I grew up in the Midwest. We were taught to look both ways. We didn’t have flags. We didn’t have lighted pedestrian walkways. The idea of standing and waiting for the light to change when no cars are in sight wasn’t even an idea.

My people would walk through an intersection or across the street when there wasn’t a car within 200 yards in any direction. And somehow… we survived.

My thought is that those I spoke to who said it made sense to them because it’s the law are blindly following the letter of the law without considering the law’s intent.

All of the laws in play here are designed to bring order to a situation that requires it. When you have 50 individuals in trucks, cars, bikes and on foot, all guided by their own personal and unknown agenda, you need a system to make sure everyone gets through in an orderly and safe manner.

But when you’re the only person on a bike, and there’s no car within 200 yards in any direction, you don’t need to wait, and you don’t need to, for no reason, make a car stop because you waited until one was coming to use the light change to cross.

Our laws are designed to control the flow and get everyone through as safely and quickly as possible. When you hit the walk light at 5:30am with no one around and wait while no one is there, then the light finally changes when a car inevitably arrives, you are unnecessarily stopping vehicles and putting yourself in greater danger.

Answer this: Is it safer to cross when there isn’t a car within 200 yards? Or when there are cars within 20 feet of you? Could the very laws protecting you actually be putting you at greater risk?

Look at all of the car/pedestrian injuries in the past year. Could they have happened without a car present? I submit it’s safer to cross when there are no cars than when they’re around.

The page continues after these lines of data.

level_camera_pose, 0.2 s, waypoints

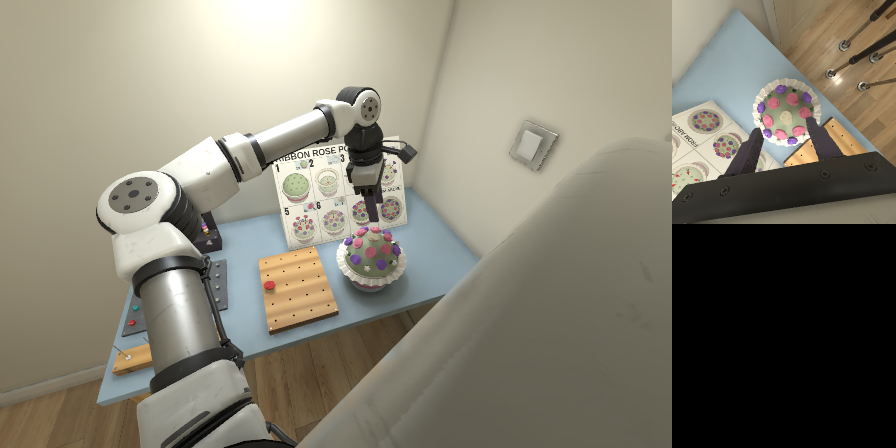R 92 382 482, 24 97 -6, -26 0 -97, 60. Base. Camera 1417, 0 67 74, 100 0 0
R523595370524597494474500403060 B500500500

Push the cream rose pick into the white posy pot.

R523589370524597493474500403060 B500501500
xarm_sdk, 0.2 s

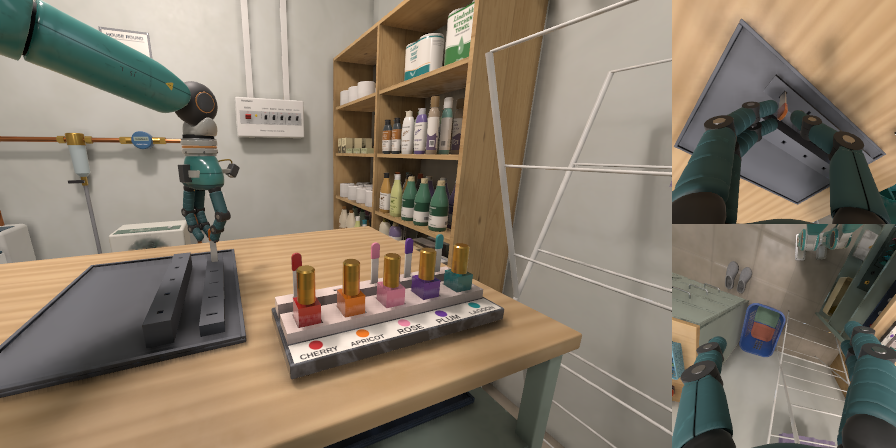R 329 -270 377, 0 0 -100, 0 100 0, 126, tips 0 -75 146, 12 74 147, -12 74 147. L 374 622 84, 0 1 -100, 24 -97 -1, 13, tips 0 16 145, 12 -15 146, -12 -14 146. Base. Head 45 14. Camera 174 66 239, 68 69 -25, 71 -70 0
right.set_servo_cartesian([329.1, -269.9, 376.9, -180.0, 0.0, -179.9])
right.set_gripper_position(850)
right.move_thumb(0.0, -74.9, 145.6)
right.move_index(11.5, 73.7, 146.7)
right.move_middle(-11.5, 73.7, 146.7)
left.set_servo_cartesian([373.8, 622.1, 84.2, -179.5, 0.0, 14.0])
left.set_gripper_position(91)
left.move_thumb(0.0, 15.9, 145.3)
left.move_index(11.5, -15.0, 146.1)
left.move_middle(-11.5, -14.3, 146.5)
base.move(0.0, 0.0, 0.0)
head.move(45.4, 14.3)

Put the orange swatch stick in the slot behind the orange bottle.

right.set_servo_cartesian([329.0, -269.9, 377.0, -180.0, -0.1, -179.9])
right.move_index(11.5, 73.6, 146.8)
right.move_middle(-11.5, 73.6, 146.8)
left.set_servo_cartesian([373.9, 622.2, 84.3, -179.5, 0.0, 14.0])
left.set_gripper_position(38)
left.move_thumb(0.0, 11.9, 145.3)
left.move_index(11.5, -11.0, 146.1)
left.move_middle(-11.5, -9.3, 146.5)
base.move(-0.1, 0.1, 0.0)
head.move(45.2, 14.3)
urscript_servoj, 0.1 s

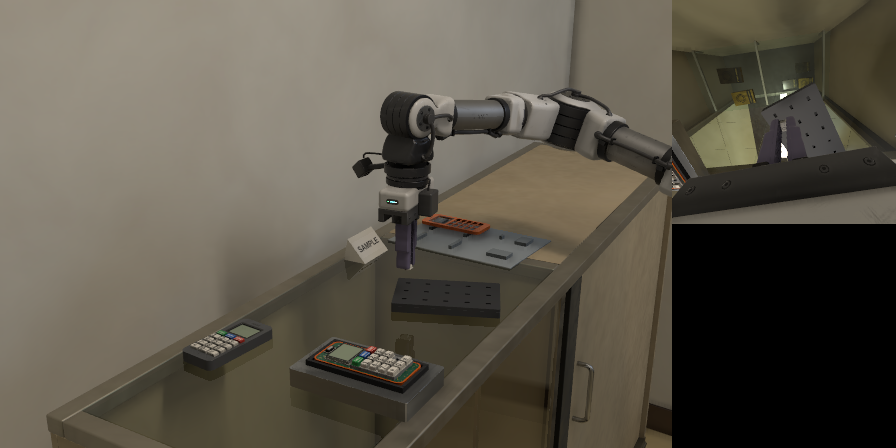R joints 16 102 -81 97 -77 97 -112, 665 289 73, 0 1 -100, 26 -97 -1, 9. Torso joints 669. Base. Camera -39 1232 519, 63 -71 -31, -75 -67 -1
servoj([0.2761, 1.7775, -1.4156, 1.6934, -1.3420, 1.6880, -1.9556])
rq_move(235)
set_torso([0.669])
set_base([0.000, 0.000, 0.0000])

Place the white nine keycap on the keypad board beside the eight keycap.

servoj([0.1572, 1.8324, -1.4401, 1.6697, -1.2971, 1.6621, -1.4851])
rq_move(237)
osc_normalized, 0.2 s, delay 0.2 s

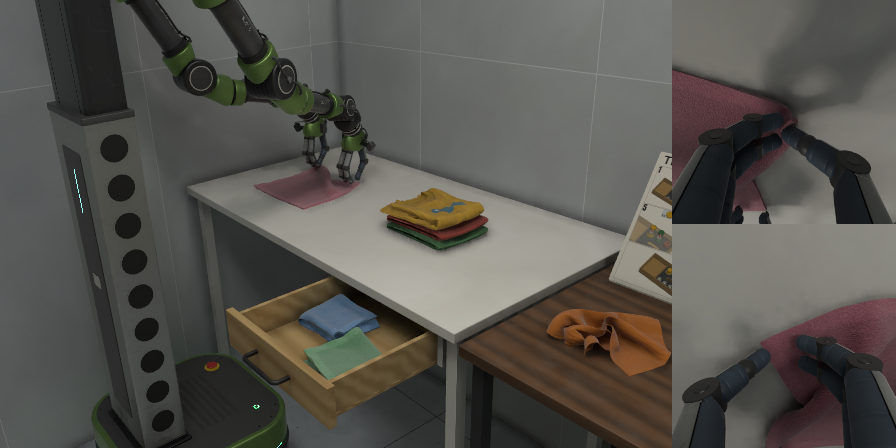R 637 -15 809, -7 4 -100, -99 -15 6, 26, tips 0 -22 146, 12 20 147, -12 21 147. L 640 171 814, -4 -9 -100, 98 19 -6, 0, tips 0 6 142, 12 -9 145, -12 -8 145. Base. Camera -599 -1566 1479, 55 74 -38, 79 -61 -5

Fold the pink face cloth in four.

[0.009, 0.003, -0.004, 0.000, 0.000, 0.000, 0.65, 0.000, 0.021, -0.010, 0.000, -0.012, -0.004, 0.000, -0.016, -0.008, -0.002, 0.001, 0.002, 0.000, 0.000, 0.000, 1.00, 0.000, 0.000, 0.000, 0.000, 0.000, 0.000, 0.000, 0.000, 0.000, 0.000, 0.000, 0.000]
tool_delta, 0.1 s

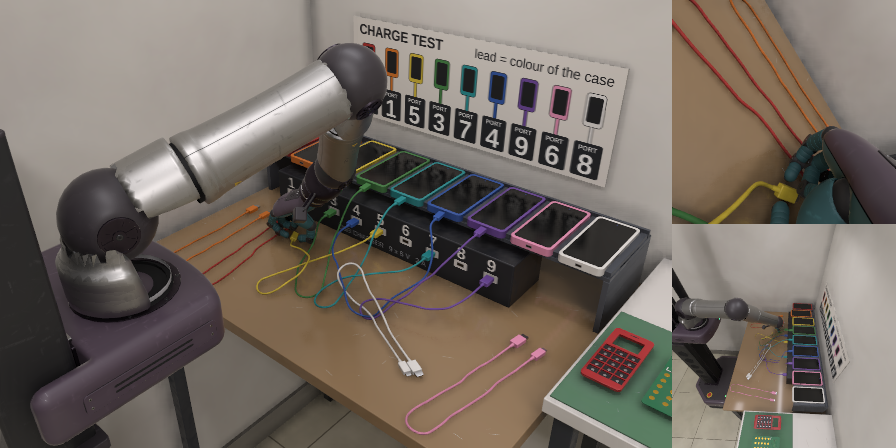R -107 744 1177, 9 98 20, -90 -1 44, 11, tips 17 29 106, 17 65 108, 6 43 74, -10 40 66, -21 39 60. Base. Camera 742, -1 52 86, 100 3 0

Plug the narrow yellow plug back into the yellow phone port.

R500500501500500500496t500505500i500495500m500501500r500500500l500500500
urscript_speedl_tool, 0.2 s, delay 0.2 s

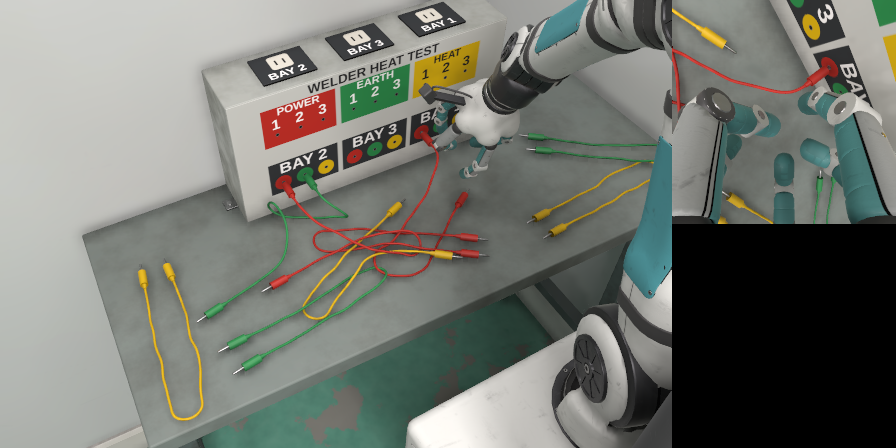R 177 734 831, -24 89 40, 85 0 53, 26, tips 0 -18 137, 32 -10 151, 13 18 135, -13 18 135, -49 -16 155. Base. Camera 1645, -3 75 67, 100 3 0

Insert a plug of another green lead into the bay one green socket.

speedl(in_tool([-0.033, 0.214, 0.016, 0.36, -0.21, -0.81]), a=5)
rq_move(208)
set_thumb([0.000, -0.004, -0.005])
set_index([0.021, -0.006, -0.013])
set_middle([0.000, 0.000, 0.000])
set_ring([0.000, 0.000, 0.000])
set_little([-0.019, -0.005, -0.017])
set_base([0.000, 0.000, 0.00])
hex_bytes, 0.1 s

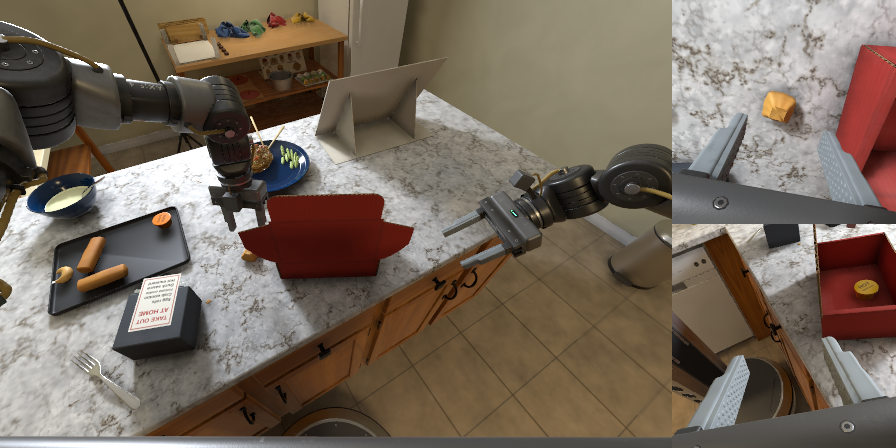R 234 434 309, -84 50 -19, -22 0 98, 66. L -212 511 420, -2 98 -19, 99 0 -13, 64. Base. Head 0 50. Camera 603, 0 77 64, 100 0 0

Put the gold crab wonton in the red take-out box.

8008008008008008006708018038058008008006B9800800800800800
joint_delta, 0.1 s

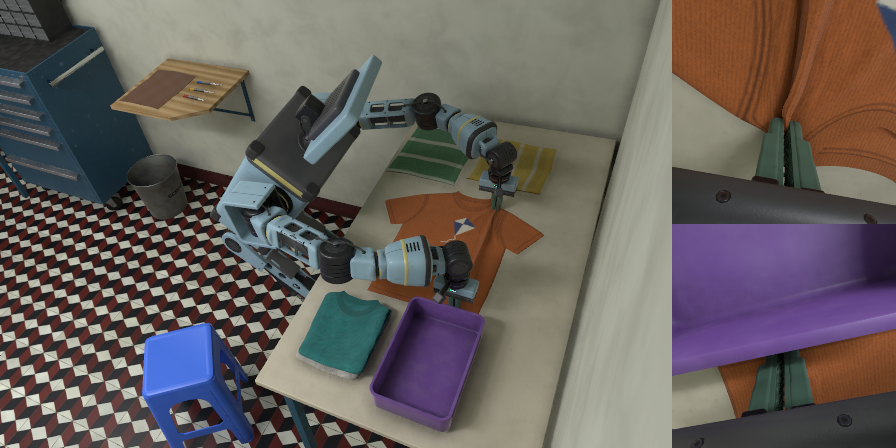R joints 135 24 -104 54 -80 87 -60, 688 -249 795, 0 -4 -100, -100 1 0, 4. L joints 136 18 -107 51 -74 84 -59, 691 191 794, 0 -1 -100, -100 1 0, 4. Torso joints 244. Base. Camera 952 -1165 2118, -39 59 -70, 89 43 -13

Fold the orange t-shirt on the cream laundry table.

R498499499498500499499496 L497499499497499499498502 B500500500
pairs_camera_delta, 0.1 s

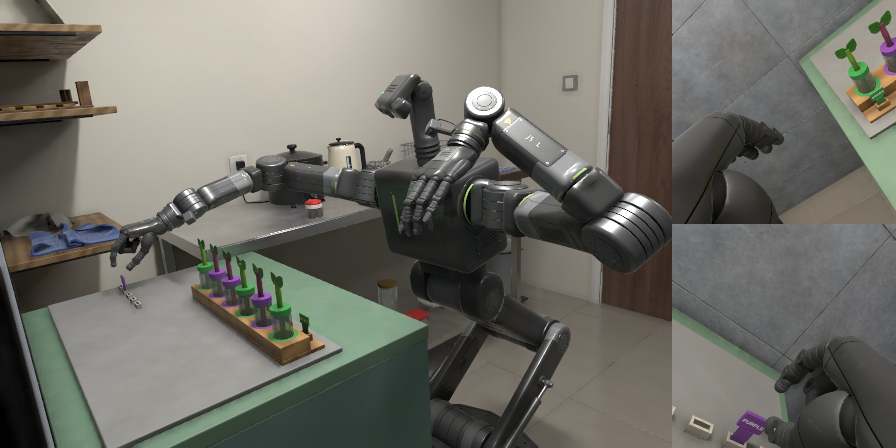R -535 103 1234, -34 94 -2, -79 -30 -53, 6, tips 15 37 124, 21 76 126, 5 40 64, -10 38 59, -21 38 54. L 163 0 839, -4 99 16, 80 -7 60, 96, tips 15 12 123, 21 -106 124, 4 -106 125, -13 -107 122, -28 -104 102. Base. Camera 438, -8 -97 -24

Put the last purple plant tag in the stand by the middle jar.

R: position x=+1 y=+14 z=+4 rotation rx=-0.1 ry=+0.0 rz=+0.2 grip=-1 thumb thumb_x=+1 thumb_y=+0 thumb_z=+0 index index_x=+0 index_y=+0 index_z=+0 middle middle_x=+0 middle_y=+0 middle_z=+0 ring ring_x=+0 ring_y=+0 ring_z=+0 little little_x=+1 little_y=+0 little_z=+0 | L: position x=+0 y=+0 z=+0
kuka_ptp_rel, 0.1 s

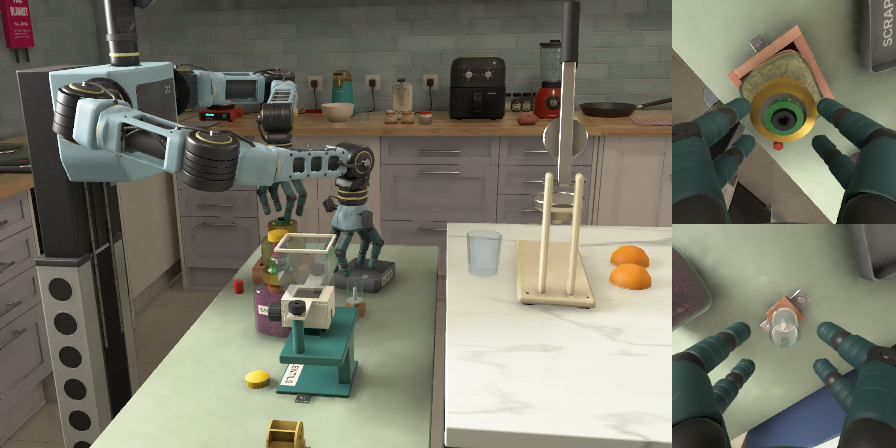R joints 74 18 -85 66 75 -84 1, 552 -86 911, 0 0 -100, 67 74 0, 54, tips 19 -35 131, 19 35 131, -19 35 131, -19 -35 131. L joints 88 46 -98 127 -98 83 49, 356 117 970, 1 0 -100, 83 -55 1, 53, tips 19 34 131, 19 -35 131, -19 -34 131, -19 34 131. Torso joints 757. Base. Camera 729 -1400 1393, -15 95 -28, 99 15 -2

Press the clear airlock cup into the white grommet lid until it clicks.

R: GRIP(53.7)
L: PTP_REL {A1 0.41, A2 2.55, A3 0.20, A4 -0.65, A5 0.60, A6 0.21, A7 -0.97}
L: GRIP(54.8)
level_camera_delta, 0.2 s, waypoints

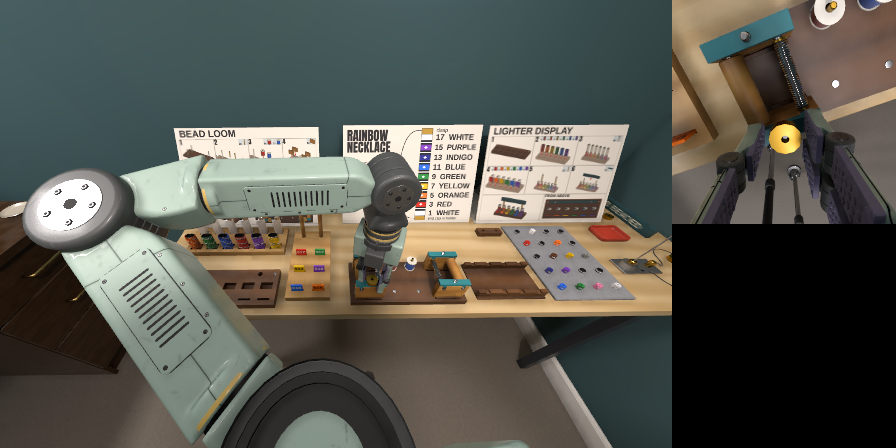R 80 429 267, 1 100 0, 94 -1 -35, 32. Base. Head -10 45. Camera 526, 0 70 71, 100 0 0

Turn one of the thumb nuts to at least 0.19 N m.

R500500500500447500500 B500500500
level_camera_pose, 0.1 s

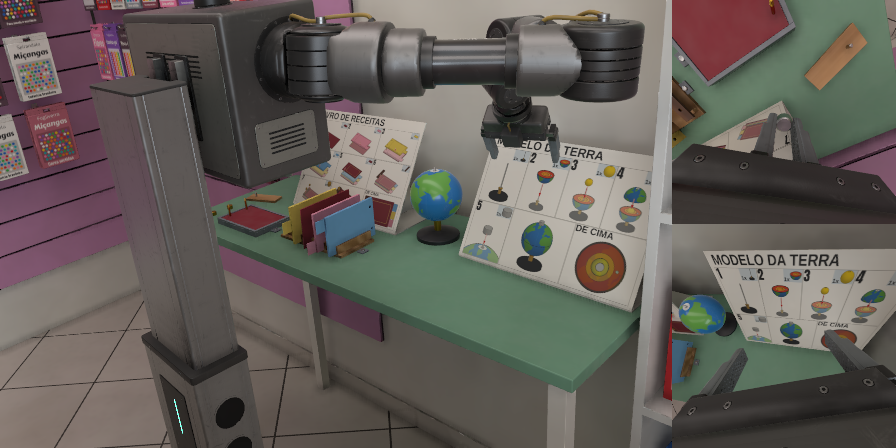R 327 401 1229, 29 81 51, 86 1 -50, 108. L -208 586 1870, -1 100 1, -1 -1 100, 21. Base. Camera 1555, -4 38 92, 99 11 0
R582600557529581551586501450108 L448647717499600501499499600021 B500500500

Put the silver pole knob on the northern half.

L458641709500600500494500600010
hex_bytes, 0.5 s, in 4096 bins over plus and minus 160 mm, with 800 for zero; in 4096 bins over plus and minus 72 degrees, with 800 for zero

The common sense guideline for following rules is you follow them if someone, anyone, is affected by your actions. Doesn’t matter if anyone is there or not. It’s why people pick up after their dog, even when no one is around. The crap on the sidewalk or someone’s yard may negatively effect another.

Perhaps this is why people sit in a Starbucks using their wifi without purchasing anything (which is illegal). It’s not as clear cut and black and white as you all wish it to be. Seattle, after all, is mostly grey.